The idea for this article came after participating in a LinkedIn discussion group where someone posed this topic. "While going through a stack of business cards the thought occurred to me that many were outdated since many of the companies no longer exist or the person on the card moved on. I find more people on LinkedIn and other sites and get introduced to people both over the phone and electronically. Now, once a card is uploaded or information is saved in a mobile device the card gets discarded. (Unless you are a pack rat.) Do we need business cards in this brave new world?"
This responses were so interesting and varied that I thought I would incorporate them into this article and hopefully provide some enhancements that you might make to your cards the next time that you have them printed.
In this social media era one would think perhaps that the usefulness of a business card is going by the wayside. Everyone is so plugged in with their smart phone and apps that perhaps they are obsolete. Do you remember not so long ago, pre-Smart Phones, when we all had Palm Pilots and you would exchange info by pointing it at each other! That thing went the way of the Beeper!
Certainly at face to face meetings with people a business card is still necessary especially if you have a name that someone could never spell without the aid of the card! In an internet search on this topic I found a recent on line poll that stated 70% of professional people still use business cards on a regular basis, 13% no longer use them and 14% occasionally use them when they remember to carry them. No mention of the other 3% was made.

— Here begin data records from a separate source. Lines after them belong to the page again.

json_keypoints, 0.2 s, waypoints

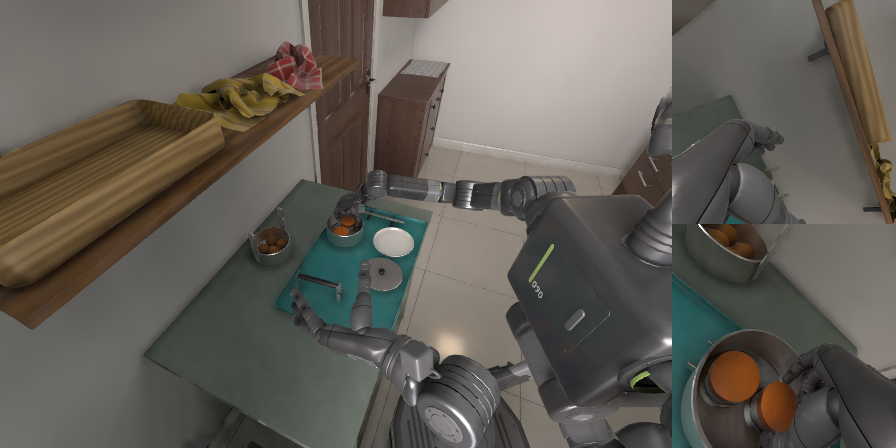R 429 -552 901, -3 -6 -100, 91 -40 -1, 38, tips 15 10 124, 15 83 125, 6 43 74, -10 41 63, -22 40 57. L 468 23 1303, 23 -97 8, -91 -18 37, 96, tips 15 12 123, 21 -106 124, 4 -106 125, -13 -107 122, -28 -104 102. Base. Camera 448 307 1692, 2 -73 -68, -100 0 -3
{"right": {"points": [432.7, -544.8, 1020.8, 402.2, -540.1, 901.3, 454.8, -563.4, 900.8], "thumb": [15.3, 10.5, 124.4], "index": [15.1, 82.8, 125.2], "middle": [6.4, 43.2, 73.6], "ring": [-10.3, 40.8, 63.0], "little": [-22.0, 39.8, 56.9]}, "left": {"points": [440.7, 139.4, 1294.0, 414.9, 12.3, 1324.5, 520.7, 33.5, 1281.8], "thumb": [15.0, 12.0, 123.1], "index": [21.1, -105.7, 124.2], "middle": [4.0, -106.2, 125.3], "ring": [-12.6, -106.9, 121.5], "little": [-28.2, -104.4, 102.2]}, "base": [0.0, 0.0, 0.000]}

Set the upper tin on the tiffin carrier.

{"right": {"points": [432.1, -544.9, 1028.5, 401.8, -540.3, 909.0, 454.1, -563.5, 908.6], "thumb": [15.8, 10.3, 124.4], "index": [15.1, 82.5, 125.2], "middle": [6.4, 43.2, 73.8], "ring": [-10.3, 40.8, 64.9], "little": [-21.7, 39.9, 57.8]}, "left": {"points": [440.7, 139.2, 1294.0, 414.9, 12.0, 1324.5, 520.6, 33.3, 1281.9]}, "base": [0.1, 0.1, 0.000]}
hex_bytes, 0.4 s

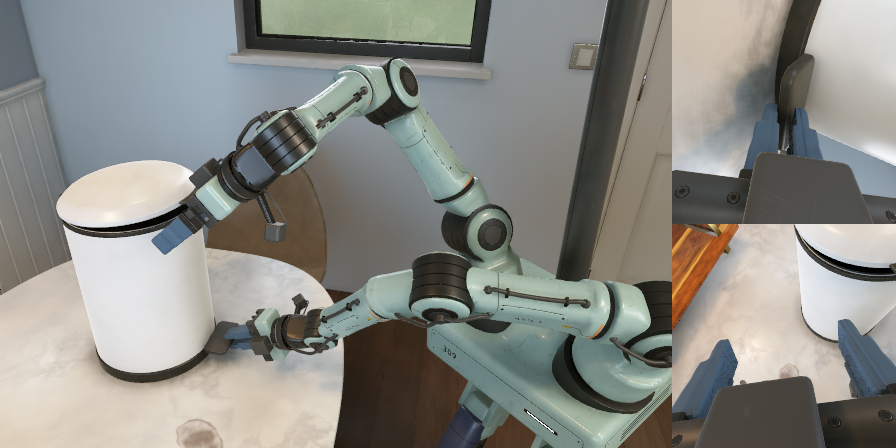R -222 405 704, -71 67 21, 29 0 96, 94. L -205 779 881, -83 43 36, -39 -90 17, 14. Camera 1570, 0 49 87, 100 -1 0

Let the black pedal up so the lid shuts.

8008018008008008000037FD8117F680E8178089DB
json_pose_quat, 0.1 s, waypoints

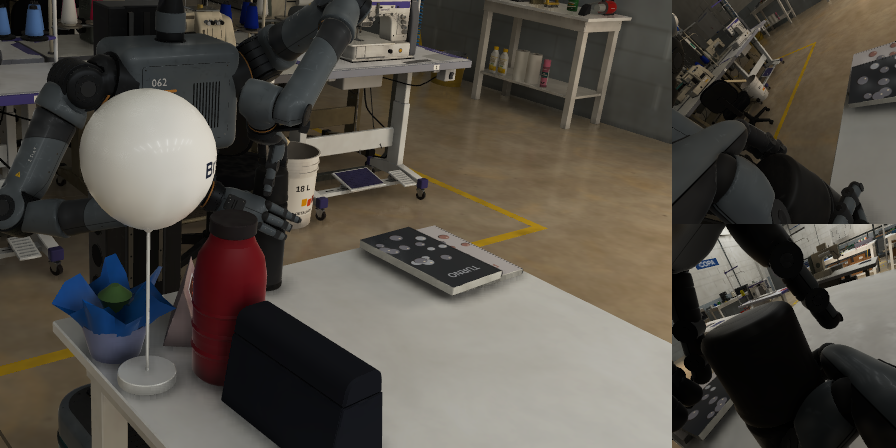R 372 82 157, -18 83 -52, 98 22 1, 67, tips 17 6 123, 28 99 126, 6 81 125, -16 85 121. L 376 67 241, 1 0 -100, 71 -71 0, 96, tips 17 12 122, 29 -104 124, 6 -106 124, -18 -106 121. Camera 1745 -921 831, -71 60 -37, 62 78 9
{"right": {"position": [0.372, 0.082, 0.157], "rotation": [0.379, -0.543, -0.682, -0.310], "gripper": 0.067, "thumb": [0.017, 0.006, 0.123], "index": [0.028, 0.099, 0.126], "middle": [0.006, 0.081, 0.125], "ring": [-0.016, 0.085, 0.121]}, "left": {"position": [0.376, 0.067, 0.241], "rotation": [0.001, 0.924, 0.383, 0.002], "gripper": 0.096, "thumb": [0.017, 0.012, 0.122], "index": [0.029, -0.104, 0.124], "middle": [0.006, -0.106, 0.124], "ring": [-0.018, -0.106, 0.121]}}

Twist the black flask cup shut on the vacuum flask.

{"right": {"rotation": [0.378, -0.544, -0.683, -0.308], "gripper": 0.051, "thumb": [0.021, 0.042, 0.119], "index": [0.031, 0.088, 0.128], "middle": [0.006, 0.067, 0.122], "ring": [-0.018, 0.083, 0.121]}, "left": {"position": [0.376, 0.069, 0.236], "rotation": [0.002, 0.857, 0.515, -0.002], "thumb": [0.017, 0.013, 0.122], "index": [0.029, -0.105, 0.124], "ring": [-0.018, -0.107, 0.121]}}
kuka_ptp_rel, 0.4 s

One place where business cards are an absolute must is at Trade Shows and networking events. However, most people at networking events seem to make it a big game of running around collecting them and never connecting with anyone.
Cultural differences with business cards
An interesting aspect of the discussion was that someone pointed out that the Japanese present their cards with a great deal of respect. They hold the other person's card cupped in both hands as though it is an object of value instead of immediately stuffing it in their pockets. Since the card represents the person, it's valuing the individual.

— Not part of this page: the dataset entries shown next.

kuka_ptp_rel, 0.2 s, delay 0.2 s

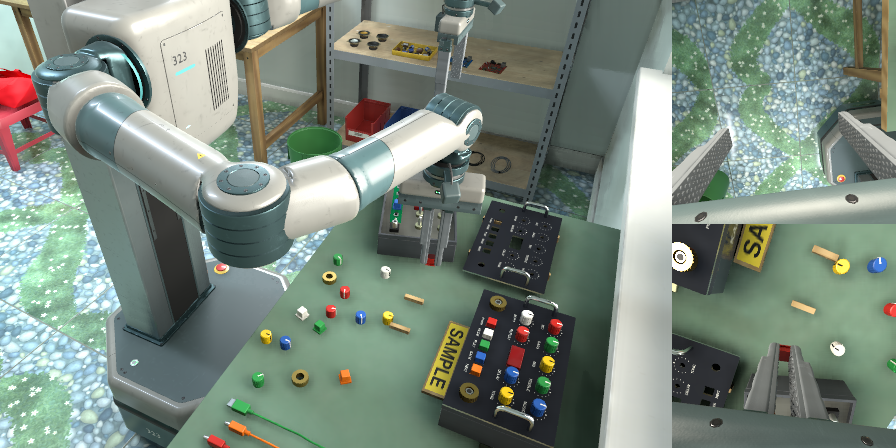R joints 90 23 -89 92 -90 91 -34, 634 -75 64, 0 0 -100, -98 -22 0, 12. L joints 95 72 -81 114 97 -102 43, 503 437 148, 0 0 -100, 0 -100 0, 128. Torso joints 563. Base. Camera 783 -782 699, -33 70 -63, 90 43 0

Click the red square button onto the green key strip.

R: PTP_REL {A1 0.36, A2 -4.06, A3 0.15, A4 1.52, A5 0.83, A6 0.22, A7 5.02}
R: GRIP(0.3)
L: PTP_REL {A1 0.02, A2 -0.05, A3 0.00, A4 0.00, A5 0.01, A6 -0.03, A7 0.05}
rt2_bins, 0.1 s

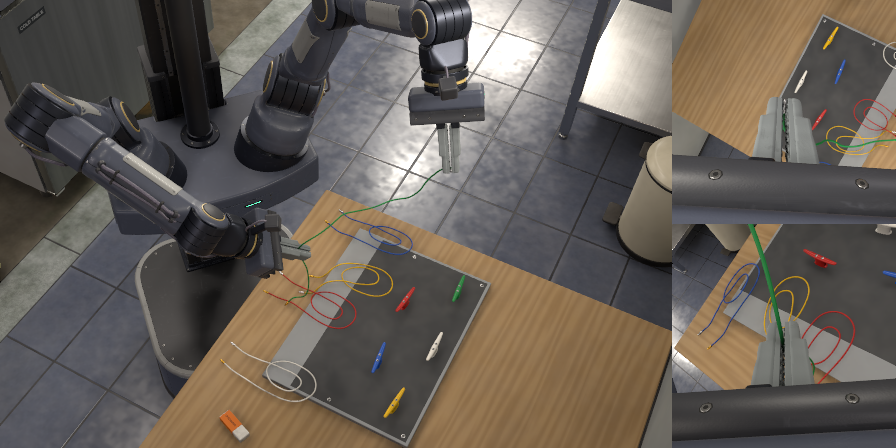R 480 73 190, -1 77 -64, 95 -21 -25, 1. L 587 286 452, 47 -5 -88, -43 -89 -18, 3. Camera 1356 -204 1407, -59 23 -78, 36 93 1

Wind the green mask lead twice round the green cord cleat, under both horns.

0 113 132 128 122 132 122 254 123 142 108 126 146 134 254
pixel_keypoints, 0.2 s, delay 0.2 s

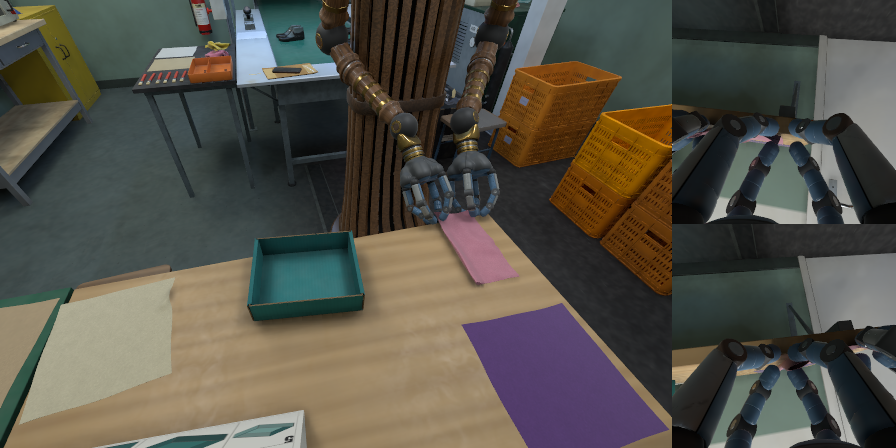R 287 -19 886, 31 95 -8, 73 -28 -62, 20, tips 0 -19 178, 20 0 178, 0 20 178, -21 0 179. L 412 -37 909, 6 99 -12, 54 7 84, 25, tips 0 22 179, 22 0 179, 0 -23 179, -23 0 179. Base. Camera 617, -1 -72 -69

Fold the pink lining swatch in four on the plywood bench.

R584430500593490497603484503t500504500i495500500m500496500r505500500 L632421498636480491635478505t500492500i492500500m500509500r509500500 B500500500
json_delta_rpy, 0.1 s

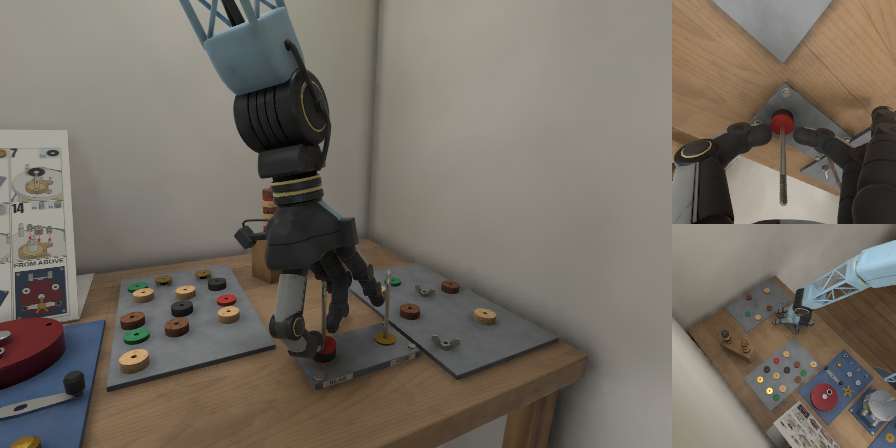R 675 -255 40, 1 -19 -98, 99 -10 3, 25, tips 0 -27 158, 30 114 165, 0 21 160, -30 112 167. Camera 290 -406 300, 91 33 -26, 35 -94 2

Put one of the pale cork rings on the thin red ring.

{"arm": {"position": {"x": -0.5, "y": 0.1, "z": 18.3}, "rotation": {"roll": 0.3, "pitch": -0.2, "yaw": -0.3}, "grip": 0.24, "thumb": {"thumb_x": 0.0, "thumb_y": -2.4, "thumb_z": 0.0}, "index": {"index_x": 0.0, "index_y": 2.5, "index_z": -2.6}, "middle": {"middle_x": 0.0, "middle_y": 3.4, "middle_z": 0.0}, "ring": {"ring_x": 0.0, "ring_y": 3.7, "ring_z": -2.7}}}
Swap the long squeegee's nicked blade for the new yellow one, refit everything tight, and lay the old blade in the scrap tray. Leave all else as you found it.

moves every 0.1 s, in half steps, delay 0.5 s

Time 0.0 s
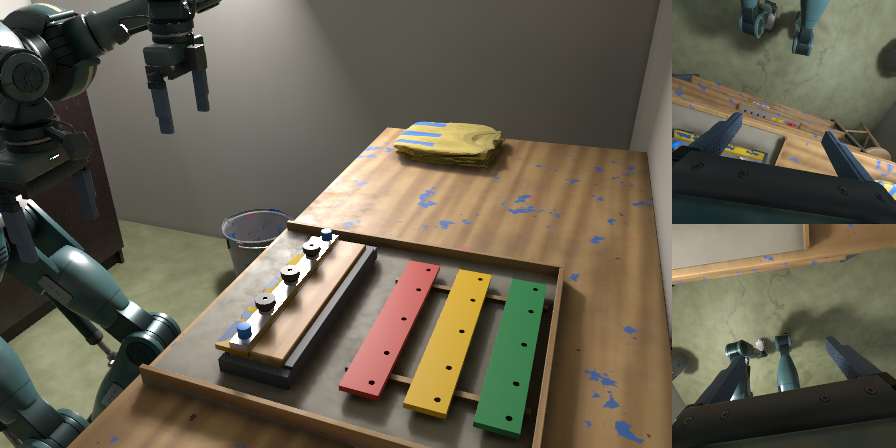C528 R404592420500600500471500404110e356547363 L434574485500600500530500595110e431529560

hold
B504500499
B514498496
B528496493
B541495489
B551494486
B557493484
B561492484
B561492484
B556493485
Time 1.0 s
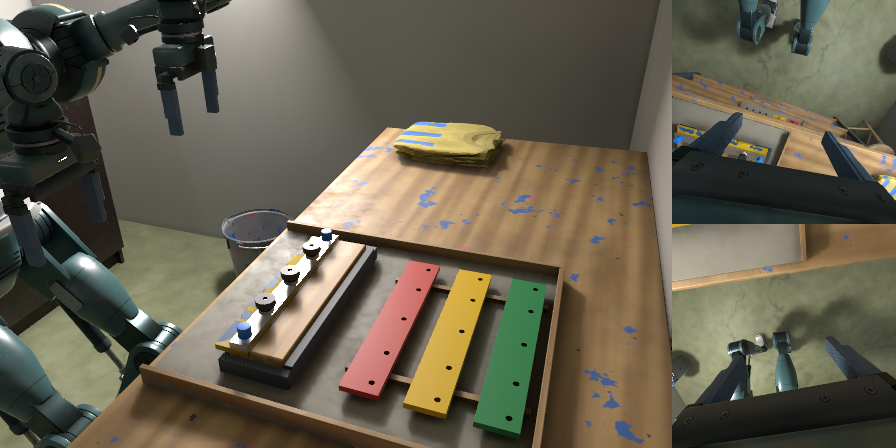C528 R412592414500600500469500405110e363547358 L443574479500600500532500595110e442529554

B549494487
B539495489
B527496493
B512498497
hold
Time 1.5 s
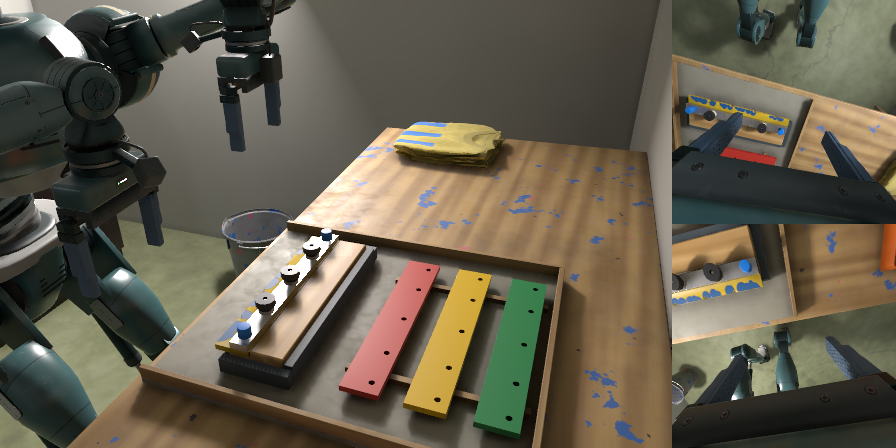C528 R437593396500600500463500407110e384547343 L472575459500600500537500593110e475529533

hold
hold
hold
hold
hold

One person shared on this point - "I have had some experience with this during my tenure in Silicon Valley and San Francisco working with many Asian companies. In the Japanese culture, it's considered a great accomplishment to rise to a level that warrants having your own business card - lot's of hard work and lot's of sacrifice - so having a business card is worthy of respect and there is a high assignment of value towards people who possess a business card as a result. They present with both hands, and it is proper etiquette as an American to spend a few moments reviewing the card vs just stuffing it in your pocket, which is considered an insult in their culture and you have little chance of doing a deal no matter how courteous the ensuing discussion."
This was new information to me and it made me think of how many business cards end up in the trash the next day. They are either trashed because the person provided "no value" or they are trashed after their contact information is input into some contact management system. Either way, not good for reducing our carbon footprint! I know I can be somewhat lazy about this and developed my infamous envelope solution. Rather than manually inputting their information I sort the cards into different categories of people, business or networking events and write that category on the envelop. Not truly effective or high tech, but I do back through them periodically to see if there is someone that I should contact to build a connection.
Business cards get social
What did come out in this discussion loud and clear is that people often go to the next step after meeting a key contact. They "Google" their name to learn more about them. If they do not find anything there, they will go to LinkedIn and read that profile. So what that tells me is that our business cards are lacking some key information to connect with people.
More and more business people are creating profiles for social networks and are branding their own name with personal blogs that show they are the expert in their field. It would make sense that your business card at least provide your personal URL site to direct your connections to learn more about you.
Additionally, it is helpful to provide your social media contact information to assist people to connect with you. If you have a blog, you should just direct someone to your site where they can connect with you in Linkedin, Twitter or Facebook. By the time all of this information gets listed on your card, there is probably little space.
A growing trend is for people to put a QR code on their business card. QR code is a 2 dimension bar code that can store all your business card information with it. If you print it at the back of your business card people can scan your QR code and all your business card information would be directly transferred to their address book. This would include all of your social media information as well.
There are a couple of options for using the QR code with on your business card. You can search online for websites that will do a free QR code for you and this can be printed and put on your business card. Anyone with a smart phone and app can quickly scan your contact information into their phone and contact management system. A friend of mine ordered some interesting new cards that are more like Trading Cards from a site called Meet-MeMe. It has has her picture, Twitter followers, personal website, email and phone number all listed in addition to her QR code. On the reverse side she has a short bio, favorite quote and special qualities listed. The cards also match the color of her personal brand from her website and profiles. There are similar providers offering these services on the internet.
The bottom line is that business cards are still relevant, but there is a growing need for people to furnish people with ways to connect via social media. The most professional way is to purchase your own domain name and personally brand yourself with your online business card/ blog. We have gone past adding people as "contacts" these days, we now want them as a "connection". What are your thoughts about social media business cards?